Август Зандер. Кондитер. 1928 г.

Ласло Мохой-Надь. Портрет В. Маяковского. 1924 г.

«В нашу эпоху нет произведения искусства, которое созерцали бы так внимательно, как свою собственную фотографию, фотографии ближайших родственников и друзей, возлюбленной», – писал уже в 1907 году Лихтварк, переводя тем самым исследование из области эстетических признаков в область социальных функций. Только из этой позиции оно может продвигаться дальше.

Показательно в этом отношении, что дискуссия менее всего продвигалась в тех случаях, когда разговор шел об эстетике «фотографии как искусства», в то время как, например, гораздо менее спорный социальный факт «искусство как фотография» не удостаивают даже беглого рассмотрения. И все же воздействие фотографических репродукций произведений искусства на функции искусства гораздо важнее, чем более или менее художественная композиция фотографии, «схватывающей» какой-либо жизненный момент. В самом деле, возвращающийся домой фотолюбитель со множеством сделанных художественных снимков представляет собой не более отрадное явление, чем охотник, возвращающийся из засады с таким количеством дичи, которое имело бы смысл, только если бы он нес ее на продажу. Похоже, что и в самом деле иллюстрированных изданий скоро станет больше, чем лавок, торгующих дичью и птицей. Это о том, как «щелкают», снимая все подряд. Однако акценты полностью меняются, когда от фотографии как искусства переходят к искусству как фотографии. Каждый имел возможность убедиться, насколько легче взять в объектив картину, а еще более того, скульптуру или тем более архитектурное сооружение, чем явления действительности. Тут же возникает искушение списать это на упадок художественного чутья, на неумелость современников. Однако ему противоречит понимание того, насколько примерно в то же время с развитием репродукционной техники изменилось восприятие великих произведений искусства. На них уже нельзя смотреть как на произведения отдельных людей; они стали коллективными творениями, настолько мощными, что для того, чтобы их усвоить, их необходимо уменьшить. В конечном итоге репродукционная техника представляет собой уменьшающую технику и делает человеку доступной ту степень господства над произведениями искусства, без которой они не могут найти применения.

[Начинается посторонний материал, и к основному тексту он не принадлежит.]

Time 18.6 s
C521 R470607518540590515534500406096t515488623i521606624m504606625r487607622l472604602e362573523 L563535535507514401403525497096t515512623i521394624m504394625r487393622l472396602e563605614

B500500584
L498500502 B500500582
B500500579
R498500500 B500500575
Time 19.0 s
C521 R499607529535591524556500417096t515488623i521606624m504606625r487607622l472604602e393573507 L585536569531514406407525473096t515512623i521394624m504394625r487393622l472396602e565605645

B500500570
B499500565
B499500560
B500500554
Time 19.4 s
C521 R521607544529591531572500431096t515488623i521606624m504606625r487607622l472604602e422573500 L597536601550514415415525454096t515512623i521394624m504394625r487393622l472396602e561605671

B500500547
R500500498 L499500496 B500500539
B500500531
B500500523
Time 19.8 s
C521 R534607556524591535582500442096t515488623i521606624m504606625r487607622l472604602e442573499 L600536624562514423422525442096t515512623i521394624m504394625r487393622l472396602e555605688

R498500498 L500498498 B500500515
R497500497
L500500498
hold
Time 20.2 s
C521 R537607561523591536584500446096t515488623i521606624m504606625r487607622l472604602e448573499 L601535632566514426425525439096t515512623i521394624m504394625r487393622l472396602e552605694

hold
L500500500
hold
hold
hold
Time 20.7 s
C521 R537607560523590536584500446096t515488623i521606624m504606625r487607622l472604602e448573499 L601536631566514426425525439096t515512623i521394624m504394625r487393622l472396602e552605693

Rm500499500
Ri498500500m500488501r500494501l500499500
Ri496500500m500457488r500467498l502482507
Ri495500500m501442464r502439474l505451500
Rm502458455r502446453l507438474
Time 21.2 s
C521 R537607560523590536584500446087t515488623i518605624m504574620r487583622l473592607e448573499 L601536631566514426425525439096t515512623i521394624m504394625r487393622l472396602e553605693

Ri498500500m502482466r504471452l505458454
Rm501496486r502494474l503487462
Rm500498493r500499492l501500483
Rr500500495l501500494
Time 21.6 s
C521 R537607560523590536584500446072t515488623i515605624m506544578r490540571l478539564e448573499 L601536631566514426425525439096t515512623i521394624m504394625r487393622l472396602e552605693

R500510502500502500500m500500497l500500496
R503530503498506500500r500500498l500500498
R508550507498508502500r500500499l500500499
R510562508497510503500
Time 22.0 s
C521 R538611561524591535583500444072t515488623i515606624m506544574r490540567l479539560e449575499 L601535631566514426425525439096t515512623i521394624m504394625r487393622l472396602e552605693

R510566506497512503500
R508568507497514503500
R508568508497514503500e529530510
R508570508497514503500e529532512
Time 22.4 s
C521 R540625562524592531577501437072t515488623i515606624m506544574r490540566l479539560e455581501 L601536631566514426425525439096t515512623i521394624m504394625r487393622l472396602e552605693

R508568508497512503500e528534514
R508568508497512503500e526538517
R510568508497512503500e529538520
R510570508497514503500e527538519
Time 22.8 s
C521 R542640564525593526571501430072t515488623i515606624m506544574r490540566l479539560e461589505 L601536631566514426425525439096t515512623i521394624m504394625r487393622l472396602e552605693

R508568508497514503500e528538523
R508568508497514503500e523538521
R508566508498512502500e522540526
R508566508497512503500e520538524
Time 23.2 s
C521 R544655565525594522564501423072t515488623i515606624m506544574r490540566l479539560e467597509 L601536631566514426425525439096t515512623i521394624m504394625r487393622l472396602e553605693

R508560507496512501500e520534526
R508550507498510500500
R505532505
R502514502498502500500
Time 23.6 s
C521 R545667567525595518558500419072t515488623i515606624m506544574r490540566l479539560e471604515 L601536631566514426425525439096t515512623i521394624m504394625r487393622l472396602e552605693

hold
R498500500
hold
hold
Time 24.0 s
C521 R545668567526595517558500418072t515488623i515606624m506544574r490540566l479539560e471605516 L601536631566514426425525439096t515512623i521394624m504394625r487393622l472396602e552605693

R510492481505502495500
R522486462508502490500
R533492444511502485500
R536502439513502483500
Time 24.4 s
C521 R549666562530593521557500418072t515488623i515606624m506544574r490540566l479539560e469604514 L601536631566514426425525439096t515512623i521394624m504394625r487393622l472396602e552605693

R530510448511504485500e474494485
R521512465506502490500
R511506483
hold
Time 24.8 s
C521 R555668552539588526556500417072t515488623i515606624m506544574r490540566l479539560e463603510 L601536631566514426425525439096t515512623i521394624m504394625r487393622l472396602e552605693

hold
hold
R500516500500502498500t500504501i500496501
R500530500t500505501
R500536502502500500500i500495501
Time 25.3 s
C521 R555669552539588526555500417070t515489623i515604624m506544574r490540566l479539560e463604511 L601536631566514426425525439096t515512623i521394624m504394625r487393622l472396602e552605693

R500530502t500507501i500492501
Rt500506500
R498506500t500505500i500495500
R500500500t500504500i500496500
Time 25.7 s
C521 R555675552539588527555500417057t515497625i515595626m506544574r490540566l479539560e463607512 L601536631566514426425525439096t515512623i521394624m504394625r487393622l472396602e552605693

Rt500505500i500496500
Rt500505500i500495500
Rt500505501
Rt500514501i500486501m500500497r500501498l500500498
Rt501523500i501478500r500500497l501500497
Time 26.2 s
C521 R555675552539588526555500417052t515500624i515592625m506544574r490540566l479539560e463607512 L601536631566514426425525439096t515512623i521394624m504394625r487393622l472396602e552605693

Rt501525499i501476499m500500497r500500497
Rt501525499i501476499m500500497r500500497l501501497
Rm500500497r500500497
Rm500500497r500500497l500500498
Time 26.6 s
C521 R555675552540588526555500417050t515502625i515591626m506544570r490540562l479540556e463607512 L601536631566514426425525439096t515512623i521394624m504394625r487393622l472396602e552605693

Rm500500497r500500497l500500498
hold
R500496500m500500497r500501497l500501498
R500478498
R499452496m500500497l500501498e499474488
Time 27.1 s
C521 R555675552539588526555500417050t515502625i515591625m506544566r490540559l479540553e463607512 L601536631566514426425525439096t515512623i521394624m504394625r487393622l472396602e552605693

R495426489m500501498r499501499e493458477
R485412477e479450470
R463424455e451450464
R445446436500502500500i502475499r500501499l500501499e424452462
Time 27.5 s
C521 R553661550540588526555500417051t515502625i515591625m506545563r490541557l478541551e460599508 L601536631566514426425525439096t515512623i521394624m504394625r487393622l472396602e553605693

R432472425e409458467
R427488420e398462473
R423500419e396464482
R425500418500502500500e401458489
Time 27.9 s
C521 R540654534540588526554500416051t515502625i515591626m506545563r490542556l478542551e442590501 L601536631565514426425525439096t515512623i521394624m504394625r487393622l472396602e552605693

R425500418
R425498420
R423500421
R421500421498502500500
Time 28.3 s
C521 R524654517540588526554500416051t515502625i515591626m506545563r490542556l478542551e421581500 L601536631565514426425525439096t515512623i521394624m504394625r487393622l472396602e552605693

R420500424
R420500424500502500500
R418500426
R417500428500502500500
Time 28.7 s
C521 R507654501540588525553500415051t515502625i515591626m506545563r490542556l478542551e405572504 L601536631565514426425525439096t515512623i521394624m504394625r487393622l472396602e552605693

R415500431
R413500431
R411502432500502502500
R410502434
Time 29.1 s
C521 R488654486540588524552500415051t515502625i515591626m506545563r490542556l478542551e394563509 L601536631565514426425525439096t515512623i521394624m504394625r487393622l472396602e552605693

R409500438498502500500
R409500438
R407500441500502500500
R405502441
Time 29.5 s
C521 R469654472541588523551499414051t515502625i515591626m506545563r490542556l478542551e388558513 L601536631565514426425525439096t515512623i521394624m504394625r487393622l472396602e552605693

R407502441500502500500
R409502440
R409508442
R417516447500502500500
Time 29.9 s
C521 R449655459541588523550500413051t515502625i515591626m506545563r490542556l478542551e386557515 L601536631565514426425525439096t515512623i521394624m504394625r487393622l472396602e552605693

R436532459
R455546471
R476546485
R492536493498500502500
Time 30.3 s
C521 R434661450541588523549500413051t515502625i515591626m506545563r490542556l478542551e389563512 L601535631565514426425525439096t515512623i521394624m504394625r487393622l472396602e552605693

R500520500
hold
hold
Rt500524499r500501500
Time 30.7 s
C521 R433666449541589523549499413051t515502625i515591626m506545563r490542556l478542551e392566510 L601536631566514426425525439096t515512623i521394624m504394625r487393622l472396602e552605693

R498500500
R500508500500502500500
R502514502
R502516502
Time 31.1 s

Если что и определяет сегодняшние отношения между искусством и фотографией, то это не снятое напряжение, возникшее между ними из-за фотографирования произведений искусства. Многие из тех, кто как фотограф определяет сегодняшнее лицо этой техники, пришли из изобразительного искусства. Они отвернулись от него после попыток установить живую, ясную связь его выразительных средств с современной жизнью. Чем острее было их ощущение духа времени, тем все более сомнительной становилась для них их исходная точка. Так же как и восемьдесят лет назад фотография приняла эстафету у живописи. «Творческие возможности нового, – говорит Мохой-Надь10 , – по большей части медленно открываются такими старыми формами, инструментами и областями искусства, которые в принципе уничтожаются с появлением нового, однако под давлением готовящегося нового они оказываются вовлеченными в эйфорическую активизацию. Так, например, футуристическая (статическая) живопись ввела в искусство позднее уничтожившую ее, четко очерченную проблематику синхронности движения, изображения мгновенного состояния; и это в то время, когда кино было известно, но еще далеко не понято… Точно так же можно – с известной осторожностью – рассматривать некоторых из работающих сегодня с изобразительно-предметными средствами художников (неоклассицистов и веристов) как предтеч новой изобразительной оптической техники, которая скоро будет пользоваться только механическими техническими средствами». А Тристан Цара11 писал в 1922 году: «Когда все, что называлось искусством, стало страдать подагрой, фотограф зажег свою тысячесвечовую лампу и светочувствительная бумага постепенно впитала в себя черный цвет некоторых предметов обихода. Он открыл значимость нежного, девственного быстрого взгляда, который был важнее, чем все композиции, которые нам представляют для восхищенного созерцания». Фотографы, которые пришли из изобразительного искусства в фотографию не из оппортунистических соображений, не случайно, не ради удобств, образуют сегодня авангард среди своих коллег, поскольку они своей творческой биографией в определенной степени застрахованы от самой серьезной опасности современной фотографии, ремесленно-художественного привкуса. «Фотография как искусство, – говорит Саша Стоун, – это очень опасная область».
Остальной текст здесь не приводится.